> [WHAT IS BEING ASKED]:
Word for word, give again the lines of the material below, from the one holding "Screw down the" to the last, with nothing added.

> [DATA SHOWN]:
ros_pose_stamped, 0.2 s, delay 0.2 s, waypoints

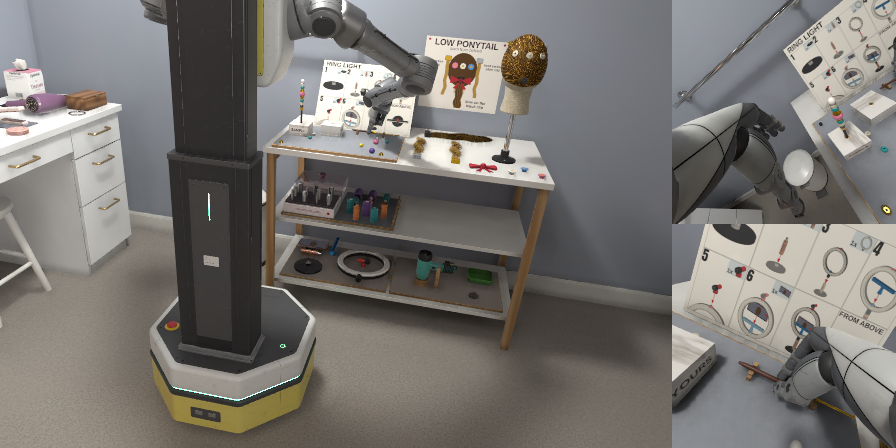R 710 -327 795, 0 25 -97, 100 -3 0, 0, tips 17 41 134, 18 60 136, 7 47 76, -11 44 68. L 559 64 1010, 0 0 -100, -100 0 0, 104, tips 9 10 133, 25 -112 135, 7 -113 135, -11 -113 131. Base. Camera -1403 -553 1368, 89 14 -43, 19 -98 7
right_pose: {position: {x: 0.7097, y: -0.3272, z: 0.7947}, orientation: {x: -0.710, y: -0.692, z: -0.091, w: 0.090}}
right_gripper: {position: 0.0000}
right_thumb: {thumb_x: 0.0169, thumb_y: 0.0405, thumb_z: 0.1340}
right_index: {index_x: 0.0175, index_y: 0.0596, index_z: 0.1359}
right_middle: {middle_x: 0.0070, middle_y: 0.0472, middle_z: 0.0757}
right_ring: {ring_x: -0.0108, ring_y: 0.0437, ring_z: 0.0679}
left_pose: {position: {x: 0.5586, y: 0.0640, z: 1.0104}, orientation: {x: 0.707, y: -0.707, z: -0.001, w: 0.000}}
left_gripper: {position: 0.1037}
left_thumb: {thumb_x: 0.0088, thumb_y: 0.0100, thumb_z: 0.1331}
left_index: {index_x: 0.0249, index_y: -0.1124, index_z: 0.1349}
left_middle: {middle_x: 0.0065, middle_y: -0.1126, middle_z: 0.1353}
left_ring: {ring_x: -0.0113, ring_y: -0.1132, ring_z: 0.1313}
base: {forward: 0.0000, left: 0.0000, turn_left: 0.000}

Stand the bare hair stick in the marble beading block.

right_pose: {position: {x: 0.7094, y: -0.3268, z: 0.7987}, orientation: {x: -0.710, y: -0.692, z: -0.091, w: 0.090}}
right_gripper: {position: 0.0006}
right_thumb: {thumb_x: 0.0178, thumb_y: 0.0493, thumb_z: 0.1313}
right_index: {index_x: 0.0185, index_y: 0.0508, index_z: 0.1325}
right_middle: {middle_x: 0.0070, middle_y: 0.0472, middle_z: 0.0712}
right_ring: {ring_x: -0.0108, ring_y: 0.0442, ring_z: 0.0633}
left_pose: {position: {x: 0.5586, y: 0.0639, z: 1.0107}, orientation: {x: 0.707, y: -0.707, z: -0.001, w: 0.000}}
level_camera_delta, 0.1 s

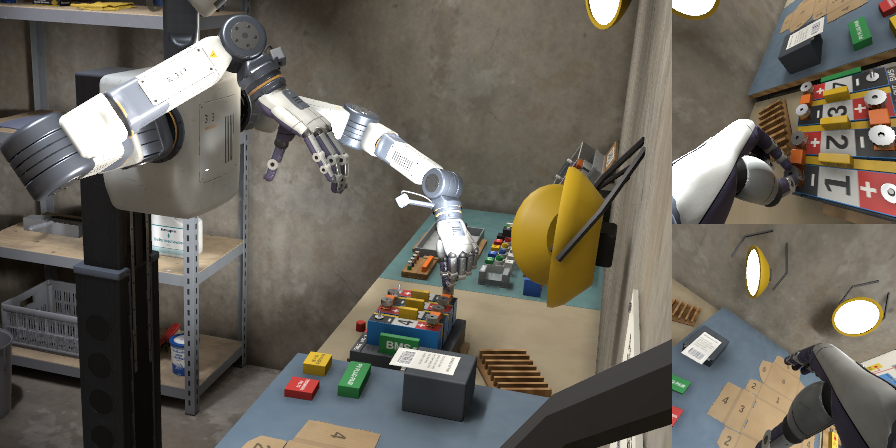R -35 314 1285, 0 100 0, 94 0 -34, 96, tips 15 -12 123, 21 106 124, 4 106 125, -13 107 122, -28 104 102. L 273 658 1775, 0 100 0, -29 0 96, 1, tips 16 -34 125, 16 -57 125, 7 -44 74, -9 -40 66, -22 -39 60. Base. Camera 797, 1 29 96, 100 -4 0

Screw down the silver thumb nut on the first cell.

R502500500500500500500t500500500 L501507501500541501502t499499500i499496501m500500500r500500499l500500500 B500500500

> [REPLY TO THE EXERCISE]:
Screw down the silver thumb nut on the first cell.

R502500500500500500500t500500500 L501507501500541501502t499499500i499496501m500500500r500500499l500500500 B500500500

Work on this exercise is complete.